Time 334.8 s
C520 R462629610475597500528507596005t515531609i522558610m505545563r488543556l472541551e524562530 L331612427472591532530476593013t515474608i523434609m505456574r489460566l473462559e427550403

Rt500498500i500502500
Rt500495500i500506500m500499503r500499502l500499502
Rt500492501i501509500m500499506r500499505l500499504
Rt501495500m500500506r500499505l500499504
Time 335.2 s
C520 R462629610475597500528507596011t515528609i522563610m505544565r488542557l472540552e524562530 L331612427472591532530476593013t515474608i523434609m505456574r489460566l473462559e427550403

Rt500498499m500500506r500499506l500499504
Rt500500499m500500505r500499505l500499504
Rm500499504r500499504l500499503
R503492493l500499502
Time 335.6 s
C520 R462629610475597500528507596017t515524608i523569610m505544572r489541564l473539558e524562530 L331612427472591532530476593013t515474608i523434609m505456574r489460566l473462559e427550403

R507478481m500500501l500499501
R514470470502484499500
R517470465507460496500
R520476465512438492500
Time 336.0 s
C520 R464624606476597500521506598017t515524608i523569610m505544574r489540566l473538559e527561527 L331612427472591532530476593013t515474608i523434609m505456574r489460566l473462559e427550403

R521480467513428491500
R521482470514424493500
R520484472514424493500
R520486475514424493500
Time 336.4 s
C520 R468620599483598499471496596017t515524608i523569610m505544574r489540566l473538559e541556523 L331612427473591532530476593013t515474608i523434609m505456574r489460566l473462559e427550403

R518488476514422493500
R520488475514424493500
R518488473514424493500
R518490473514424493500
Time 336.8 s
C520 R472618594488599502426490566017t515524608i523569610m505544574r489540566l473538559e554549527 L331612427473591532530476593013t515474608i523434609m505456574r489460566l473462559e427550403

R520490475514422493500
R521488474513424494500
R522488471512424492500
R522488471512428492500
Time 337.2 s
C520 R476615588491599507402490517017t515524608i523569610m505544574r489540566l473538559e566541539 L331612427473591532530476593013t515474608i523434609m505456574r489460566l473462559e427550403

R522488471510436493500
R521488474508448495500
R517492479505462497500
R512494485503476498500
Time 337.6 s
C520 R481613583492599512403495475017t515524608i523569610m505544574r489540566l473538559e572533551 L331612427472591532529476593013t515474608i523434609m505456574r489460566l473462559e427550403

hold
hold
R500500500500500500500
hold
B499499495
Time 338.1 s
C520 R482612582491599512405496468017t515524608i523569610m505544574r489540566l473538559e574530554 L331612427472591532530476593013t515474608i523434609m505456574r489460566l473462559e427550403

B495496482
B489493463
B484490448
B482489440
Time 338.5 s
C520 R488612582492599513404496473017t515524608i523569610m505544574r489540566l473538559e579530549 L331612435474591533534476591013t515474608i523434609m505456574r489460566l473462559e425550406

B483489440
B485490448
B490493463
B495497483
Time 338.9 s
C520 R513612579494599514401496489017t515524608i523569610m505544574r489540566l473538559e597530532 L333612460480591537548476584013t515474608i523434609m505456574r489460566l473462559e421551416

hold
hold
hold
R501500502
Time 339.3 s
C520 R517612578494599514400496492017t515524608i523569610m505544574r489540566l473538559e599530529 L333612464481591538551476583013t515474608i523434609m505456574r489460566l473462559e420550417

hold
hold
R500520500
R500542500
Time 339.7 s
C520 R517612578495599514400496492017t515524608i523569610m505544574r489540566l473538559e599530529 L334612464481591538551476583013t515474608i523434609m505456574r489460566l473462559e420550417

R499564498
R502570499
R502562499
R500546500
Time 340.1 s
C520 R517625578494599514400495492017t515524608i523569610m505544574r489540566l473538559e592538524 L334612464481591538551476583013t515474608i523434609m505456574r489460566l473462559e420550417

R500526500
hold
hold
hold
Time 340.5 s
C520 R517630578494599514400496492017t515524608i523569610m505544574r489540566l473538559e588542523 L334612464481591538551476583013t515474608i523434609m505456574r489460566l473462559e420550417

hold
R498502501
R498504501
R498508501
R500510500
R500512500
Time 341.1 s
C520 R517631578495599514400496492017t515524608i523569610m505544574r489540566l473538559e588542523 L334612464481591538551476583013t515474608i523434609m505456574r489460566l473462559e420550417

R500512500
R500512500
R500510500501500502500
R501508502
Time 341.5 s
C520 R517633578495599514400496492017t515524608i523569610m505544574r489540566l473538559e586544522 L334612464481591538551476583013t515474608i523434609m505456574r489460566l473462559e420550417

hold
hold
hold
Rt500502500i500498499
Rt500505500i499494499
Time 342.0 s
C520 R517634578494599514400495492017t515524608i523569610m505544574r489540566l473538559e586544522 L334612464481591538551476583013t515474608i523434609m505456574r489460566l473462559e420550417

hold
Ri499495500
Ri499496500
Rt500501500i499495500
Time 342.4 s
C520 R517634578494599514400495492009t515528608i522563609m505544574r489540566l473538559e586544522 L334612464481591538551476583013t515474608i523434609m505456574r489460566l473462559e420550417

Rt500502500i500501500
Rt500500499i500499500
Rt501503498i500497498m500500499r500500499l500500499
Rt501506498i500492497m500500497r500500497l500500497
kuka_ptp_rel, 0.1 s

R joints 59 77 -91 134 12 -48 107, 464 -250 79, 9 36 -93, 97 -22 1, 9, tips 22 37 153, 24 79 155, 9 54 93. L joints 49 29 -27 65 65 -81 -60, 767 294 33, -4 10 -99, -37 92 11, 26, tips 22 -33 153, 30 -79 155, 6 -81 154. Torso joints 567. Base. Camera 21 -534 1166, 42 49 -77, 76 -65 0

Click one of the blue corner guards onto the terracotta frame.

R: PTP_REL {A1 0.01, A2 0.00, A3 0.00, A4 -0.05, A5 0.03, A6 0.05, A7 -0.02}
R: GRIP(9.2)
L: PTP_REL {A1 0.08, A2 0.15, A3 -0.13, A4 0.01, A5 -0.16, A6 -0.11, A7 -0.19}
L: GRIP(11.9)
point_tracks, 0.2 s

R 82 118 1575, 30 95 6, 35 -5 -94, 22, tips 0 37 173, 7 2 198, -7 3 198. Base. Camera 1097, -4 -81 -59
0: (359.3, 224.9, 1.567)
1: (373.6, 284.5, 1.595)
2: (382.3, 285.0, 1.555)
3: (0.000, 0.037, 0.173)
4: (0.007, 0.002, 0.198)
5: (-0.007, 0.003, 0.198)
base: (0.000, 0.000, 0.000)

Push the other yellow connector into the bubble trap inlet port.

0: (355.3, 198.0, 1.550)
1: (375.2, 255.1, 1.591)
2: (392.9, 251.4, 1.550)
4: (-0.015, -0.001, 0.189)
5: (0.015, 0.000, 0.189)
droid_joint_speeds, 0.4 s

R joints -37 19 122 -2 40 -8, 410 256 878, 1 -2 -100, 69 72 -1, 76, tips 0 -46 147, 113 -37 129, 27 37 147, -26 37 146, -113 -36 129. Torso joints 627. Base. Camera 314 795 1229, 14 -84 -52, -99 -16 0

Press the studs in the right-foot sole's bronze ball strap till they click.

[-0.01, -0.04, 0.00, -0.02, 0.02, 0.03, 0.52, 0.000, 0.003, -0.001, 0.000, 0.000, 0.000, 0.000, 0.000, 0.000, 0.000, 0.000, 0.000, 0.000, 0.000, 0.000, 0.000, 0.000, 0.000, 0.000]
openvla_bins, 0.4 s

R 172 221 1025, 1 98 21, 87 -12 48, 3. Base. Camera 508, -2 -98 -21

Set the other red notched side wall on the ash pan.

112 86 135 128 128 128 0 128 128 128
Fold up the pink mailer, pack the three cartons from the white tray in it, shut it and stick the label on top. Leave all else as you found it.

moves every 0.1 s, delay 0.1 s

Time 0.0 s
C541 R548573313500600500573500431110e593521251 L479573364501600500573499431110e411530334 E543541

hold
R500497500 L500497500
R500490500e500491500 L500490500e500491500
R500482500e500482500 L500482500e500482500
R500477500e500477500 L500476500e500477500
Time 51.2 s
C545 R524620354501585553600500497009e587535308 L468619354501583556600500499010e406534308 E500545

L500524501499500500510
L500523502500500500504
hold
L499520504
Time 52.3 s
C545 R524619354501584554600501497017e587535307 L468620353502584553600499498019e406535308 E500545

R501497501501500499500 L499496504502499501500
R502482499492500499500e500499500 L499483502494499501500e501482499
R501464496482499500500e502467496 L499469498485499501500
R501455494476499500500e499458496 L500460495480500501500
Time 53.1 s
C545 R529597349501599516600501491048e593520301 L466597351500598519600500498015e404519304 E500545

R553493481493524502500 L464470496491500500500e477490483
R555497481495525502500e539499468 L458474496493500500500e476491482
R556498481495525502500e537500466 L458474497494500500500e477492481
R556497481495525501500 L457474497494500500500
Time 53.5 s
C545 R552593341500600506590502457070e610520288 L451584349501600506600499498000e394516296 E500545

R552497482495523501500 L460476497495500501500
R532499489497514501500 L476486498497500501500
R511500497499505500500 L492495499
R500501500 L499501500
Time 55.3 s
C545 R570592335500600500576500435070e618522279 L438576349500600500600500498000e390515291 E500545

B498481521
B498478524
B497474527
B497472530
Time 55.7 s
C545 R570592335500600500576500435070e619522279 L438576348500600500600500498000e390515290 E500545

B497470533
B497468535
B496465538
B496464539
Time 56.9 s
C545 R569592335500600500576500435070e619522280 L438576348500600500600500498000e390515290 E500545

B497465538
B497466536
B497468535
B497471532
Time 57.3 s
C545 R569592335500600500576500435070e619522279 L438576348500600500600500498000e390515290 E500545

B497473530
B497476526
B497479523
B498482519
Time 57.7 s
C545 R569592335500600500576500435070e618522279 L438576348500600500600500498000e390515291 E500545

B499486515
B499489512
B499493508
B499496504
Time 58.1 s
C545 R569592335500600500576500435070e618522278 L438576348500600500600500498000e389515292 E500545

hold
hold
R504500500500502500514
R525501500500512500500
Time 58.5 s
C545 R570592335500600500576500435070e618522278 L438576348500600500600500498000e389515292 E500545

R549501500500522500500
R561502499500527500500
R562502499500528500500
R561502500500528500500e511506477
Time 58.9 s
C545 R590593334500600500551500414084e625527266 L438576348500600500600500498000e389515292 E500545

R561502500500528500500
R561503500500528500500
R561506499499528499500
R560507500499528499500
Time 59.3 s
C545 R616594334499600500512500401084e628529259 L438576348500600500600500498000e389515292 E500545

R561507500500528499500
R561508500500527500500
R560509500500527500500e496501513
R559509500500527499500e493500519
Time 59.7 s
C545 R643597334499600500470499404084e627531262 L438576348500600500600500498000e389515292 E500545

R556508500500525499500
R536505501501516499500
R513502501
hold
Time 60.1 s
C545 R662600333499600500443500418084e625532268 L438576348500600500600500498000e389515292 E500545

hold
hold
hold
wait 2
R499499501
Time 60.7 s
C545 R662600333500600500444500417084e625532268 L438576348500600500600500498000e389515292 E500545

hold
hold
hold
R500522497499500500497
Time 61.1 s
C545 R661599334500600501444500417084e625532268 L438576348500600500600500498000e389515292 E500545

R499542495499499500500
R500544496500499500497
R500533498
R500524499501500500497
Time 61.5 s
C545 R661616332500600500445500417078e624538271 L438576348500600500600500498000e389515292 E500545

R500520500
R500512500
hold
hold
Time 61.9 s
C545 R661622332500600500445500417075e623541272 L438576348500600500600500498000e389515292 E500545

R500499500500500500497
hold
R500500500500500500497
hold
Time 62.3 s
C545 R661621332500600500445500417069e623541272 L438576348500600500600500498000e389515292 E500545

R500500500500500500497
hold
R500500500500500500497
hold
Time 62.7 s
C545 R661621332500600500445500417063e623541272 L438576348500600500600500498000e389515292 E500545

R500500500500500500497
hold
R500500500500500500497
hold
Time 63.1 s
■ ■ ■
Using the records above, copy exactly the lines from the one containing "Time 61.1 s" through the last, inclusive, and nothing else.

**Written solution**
Time 61.1 s
C545 R661599334500600501444500417084e625532268 L438576348500600500600500498000e389515292 E500545

R499542495499499500500
R500544496500499500497
R500533498
R500524499501500500497
Time 61.5 s
C545 R661616332500600500445500417078e624538271 L438576348500600500600500498000e389515292 E500545

R500520500
R500512500
hold
hold
Time 61.9 s
C545 R661622332500600500445500417075e623541272 L438576348500600500600500498000e389515292 E500545

R500499500500500500497
hold
R500500500500500500497
hold
Time 62.3 s
C545 R661621332500600500445500417069e623541272 L438576348500600500600500498000e389515292 E500545

R500500500500500500497
hold
R500500500500500500497
hold
Time 62.7 s
C545 R661621332500600500445500417063e623541272 L438576348500600500600500498000e389515292 E500545

R500500500500500500497
hold
R500500500500500500497
hold
Time 63.1 s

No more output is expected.